Categories
Open Thread

This OT is Expanding the Family!

No, not in the way that my father-in-law has made mention of at a family gathering in the last year. 

Last night, Mr. qSS found the tiniest kitten. As in Dr. TinyCat tiniest kitten.

Image: icanhascheeseburger.com

 

He went to the vet this afternoon; he’s six to eight weeks old and weighs about a pound. We’re still playing with names, but for now, he’s Sid.

So, how is everyone’s week going? Anyone else get a surprise kitten or something equally awesome and cute?

By [E]queSarahSarah

Part-time artist, full-time crankypants who dabbles in knitting, running, and burpees.

34 replies on “This OT is Expanding the Family!”

You guise, I woke up on the wrong bed today. HXC. And eaaaarly. I lugged myself over to the computer early to get all my Interneting out of the way early and I was just barely awake, eyes on fire, staring into the abyss. I saw the abyss, you guise, and it looks like a computer screen.

So I was like, I could 1) keep staring and pretend to do work and be mega depressed by 11 for lack of productivity or 2) go do things. Ok, obviously #2. But what things?

It’s 930 AM and I’ve: pickled cabbage, put kale chips in the dehydrator, switched the laundry, and am now making smoked okra (my bf’s favorite form of pickling).

Also, I just started picklin’ and dehydratin’ last weekend, so I’m a TOTAL noob. So all this to me is like ZOMGZ! LOOK AT ME! I’M DOING IT!

Surprise kitten!! I haz a jealous. Also, tiny foundling kittens can grow shockingly fast when they finally get access to proper nutrition.

Otherwise, I’m irritated. I’ve got a pretty major work issue to handle, and other people I’m waiting to hear back from in order to complete it are apparently slacking, while the time to get this sorted is running the fuck out, yo. It’s a funding application, and it’s not like my institution is swimming in money. I’m about to snap on someone.

Another source of anxiety is that my bank accounts have been completely empty for days, and the meagre fees for completed side job tasks that are due to arrive mid-month have yet to show up. Buying groceries on my credit card is bad for my sense of self-worth. So is contact with my mother beyond smalltalk. Urgh.

 

Awww! Kitten! Yay!

As for me, I’m hoping to get very good news by the end of the week that will result in a move out to the Bay area next month. We’ve only been trying for six months, so it’s not like it’s about freaking time or anything. Add to that, getting to go to England next week and see my adorable niece and lovely in-laws and I’m just in cloud ten right now. And also anxious as hell.
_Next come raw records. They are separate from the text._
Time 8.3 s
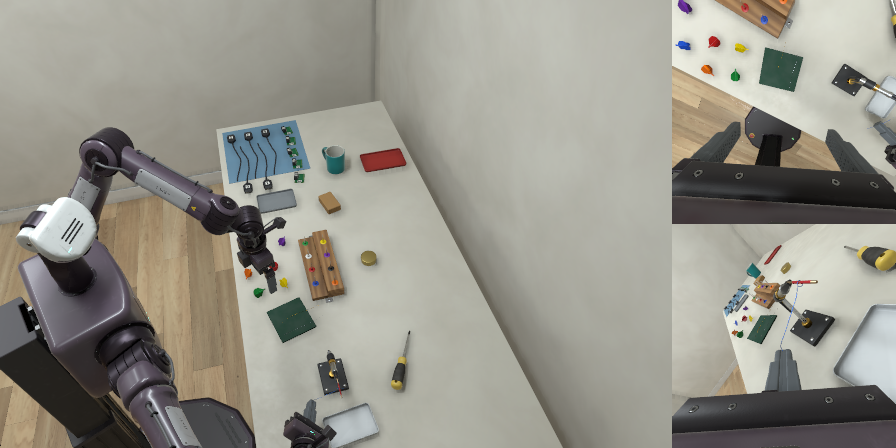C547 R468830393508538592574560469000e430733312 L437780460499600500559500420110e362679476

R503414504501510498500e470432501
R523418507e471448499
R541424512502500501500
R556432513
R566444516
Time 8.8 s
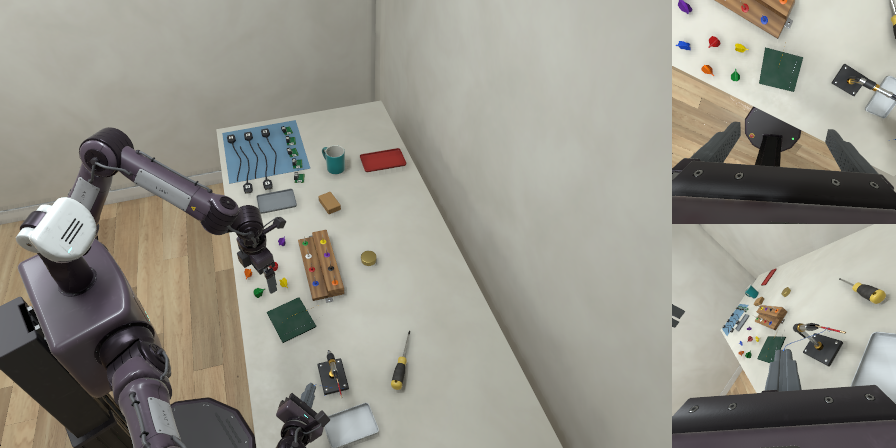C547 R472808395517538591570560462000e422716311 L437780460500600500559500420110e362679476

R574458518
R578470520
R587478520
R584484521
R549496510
I got all the equipment I need to make my own tintypes in the mail yesterday. Now I just need to convert the basement bathroom into a darkroom. I’m super excited about this. Also I figured out that there is a focus ring on my medium format folding camera. For whatever reason I though it was fixed focus. And I have my dad on board with restoring my grandfather’s old 4×5 large format camera. All it really needs is a good scrub and maybe some gaffer’s tape to reinforce the bellows. Well, that and a new lens-cap and a film holder. It’s been an exciting photography week.

Tiny kitten, yay, cats are walking happiness. My week has been a weird mix of good and bad and I’m hoping to make the last few days be full of doing. Last weekend was my birthday and yesterday, I got lovely gift cards from one of my brothers that I’ll enjoy spending.

Today I found out that the job in Rhode Island was filled from my job agency. Enough time had passed that I kind of figured that had happened and I guess the reimbursement check for travel was meant to be implicit, sorry didn’t hire you. I just would have really appreciated something more direct. But there are more jobs to apply to and ones to reconnect with and I’m not going to start thinking too hard about how Michigan is clearly going, right, time to move on. I’ve been meaning to get a massage for my birthday and hadn’t, so am going to do that. Basically I’m going to keep moving forward and try not to dwell or over think too much.

This week has been a motivation vacuum for me. I’m doing work for my professor for a few weeks, and I have barely even started my project. I have this weird apathy thing where I should go to the library, and I even want to to get it off my back, but then I just… don’t.

But I made a breakthrough today, and made it to the library for a few hours, even if it was less than I planned. Tomorrow, really working!

(Also unfucking my apartment so I’m not ashamed to have my boyfriend see it, and I can get laid.)

I would love a surprise kitten! Especially if it was a dr.
My week has been… odd. I had a huge week last week. Next week I’m heading on a mini vacation with my dad to go salmon fishing. So this week has been so much calmer than last, but setting up for an even more relaxing week- and I’m definitely not connected to work this week at all. Oooh well…. just a couple more days of work and maybe I can sneak past having to get anything meaningful done.